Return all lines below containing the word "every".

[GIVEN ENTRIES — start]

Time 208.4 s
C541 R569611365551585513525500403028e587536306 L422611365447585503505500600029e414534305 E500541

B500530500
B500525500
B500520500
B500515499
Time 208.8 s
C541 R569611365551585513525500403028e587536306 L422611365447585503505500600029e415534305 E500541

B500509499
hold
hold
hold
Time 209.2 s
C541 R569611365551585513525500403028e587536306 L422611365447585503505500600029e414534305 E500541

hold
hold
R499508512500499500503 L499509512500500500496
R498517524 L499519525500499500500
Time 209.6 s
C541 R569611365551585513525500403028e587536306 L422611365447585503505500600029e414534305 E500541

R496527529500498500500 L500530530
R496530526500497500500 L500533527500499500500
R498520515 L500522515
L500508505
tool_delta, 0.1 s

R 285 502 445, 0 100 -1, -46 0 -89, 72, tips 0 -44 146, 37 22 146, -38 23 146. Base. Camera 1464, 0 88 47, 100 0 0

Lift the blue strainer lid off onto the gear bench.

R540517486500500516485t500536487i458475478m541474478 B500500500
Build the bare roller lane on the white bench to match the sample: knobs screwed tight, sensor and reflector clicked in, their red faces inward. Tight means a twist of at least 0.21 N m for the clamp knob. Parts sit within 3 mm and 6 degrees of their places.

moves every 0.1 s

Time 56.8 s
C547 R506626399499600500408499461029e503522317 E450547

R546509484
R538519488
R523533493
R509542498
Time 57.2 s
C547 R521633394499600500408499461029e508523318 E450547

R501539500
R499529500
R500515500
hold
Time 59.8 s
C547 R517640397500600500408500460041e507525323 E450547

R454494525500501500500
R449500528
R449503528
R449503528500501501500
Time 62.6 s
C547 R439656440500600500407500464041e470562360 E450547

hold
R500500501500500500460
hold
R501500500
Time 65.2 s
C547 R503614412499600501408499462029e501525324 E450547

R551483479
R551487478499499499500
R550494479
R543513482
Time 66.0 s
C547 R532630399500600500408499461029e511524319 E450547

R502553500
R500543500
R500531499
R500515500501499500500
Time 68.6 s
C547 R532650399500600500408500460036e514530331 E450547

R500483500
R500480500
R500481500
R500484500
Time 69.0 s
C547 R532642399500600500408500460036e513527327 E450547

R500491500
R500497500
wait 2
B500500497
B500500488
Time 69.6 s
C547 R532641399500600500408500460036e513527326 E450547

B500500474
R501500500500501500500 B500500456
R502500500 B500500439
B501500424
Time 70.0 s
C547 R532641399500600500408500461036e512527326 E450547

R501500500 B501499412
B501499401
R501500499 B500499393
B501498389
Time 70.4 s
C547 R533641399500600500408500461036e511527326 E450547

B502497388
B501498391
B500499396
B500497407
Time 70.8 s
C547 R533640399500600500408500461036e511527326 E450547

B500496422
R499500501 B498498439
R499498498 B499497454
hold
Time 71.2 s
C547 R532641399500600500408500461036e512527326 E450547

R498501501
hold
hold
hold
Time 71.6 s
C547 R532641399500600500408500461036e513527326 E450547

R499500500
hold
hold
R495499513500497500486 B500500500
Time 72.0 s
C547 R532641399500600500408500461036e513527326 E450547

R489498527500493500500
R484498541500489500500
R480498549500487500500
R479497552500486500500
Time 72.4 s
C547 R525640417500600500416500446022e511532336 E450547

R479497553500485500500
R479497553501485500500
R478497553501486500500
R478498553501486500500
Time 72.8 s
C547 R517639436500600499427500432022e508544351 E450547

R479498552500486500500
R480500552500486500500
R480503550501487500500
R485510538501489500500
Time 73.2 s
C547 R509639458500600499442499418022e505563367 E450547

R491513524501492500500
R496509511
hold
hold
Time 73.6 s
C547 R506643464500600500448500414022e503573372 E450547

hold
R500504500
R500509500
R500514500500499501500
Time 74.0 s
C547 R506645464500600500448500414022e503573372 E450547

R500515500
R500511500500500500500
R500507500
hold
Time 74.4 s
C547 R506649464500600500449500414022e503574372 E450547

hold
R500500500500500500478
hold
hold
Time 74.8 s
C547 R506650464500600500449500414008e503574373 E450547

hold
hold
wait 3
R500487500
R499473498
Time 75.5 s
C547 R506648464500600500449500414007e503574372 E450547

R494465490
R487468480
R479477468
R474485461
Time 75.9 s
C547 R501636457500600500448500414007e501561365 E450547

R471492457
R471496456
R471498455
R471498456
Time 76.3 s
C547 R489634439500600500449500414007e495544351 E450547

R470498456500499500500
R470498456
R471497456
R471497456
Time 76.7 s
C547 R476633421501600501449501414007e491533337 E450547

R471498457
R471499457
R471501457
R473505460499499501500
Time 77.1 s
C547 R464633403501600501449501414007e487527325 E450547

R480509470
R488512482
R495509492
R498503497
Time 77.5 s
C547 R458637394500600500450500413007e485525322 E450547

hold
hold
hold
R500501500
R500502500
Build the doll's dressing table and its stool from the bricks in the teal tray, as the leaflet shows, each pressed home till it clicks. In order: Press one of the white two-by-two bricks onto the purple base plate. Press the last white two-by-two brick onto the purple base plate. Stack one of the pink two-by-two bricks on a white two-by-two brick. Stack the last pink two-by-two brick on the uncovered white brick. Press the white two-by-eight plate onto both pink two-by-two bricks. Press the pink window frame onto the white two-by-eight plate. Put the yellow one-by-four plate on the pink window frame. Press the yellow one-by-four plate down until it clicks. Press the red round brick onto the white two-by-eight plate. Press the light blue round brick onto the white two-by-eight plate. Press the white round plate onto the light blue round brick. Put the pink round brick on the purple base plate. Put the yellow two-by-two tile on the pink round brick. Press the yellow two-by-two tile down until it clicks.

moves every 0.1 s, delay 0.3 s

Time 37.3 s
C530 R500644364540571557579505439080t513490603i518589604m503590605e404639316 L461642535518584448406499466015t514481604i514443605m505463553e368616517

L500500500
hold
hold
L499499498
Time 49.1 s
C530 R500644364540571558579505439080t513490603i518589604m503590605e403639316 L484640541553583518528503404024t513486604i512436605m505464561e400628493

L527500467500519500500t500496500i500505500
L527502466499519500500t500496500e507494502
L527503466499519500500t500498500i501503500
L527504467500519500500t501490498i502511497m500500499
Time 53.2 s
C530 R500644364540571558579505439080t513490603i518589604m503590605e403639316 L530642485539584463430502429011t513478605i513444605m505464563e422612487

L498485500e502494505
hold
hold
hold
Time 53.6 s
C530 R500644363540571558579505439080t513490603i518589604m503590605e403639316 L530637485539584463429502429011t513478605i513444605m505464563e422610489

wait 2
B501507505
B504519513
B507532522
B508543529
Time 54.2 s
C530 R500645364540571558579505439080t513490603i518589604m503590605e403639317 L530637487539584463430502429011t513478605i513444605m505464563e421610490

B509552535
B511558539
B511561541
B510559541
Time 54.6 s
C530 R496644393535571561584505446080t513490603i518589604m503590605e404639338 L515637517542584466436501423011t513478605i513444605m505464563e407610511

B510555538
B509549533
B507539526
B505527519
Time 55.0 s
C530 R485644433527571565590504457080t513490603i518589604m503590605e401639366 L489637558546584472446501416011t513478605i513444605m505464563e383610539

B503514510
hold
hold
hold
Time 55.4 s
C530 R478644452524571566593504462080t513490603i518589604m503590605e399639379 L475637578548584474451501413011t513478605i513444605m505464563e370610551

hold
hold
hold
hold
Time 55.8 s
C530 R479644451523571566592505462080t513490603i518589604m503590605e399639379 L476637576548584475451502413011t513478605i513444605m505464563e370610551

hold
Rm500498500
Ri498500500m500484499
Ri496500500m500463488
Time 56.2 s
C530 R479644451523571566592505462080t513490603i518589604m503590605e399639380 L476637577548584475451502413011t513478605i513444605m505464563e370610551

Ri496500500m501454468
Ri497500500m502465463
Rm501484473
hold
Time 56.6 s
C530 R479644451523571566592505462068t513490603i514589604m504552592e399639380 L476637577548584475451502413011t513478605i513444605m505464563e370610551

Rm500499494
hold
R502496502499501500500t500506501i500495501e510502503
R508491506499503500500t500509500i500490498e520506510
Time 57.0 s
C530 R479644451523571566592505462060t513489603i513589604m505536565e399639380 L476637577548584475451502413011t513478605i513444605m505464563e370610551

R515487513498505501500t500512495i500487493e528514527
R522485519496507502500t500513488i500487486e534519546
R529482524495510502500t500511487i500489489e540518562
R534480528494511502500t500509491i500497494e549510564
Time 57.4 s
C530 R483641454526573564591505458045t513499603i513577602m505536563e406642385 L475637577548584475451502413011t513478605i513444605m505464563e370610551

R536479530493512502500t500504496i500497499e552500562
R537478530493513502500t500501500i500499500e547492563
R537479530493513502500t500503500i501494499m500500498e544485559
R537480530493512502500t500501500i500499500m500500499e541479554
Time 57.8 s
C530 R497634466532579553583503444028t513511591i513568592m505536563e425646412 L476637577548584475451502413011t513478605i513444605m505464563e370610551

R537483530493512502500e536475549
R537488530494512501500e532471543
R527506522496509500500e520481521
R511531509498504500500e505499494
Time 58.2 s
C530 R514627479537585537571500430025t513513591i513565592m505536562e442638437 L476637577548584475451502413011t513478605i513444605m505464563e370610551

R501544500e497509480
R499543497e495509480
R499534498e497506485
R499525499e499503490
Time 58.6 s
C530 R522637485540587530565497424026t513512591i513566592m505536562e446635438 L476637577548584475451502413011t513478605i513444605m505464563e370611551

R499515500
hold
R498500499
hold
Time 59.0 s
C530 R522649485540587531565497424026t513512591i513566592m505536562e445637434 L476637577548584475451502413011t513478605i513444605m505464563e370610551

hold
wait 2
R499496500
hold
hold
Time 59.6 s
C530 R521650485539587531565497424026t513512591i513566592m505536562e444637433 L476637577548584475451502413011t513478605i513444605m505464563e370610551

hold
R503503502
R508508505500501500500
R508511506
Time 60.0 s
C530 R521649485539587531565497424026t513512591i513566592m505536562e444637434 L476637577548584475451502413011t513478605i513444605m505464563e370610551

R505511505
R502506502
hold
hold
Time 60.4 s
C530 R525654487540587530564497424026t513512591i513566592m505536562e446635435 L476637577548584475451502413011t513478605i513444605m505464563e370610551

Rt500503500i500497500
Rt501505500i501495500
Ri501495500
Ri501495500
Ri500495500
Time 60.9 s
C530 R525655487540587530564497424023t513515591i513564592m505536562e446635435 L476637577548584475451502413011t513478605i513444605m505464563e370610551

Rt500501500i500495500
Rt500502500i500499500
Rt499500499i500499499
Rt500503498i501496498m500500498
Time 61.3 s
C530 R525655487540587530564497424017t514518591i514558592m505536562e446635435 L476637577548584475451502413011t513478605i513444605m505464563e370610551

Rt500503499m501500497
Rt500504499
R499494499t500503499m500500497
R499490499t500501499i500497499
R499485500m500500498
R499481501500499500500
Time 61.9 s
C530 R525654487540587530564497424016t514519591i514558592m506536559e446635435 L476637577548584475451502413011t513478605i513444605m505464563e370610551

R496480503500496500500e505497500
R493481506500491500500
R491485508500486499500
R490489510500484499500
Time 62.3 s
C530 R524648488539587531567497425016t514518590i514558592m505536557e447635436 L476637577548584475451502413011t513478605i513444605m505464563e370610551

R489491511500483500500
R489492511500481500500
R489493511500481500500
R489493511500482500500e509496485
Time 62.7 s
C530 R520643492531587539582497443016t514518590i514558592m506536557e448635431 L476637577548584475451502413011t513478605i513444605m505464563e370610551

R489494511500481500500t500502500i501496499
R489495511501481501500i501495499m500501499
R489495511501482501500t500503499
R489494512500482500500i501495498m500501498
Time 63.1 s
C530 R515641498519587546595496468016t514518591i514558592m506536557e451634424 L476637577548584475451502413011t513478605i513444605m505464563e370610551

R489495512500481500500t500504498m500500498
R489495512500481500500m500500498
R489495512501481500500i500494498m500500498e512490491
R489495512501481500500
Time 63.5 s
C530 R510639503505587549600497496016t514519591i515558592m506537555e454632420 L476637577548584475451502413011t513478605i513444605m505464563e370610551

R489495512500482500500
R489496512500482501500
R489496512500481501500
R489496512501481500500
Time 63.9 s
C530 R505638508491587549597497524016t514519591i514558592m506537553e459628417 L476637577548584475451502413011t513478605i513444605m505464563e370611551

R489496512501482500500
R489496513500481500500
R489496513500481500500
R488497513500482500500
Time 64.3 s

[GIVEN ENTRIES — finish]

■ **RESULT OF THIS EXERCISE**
moves every 0.1 s
moves every 0.1 s, delay 0.3 s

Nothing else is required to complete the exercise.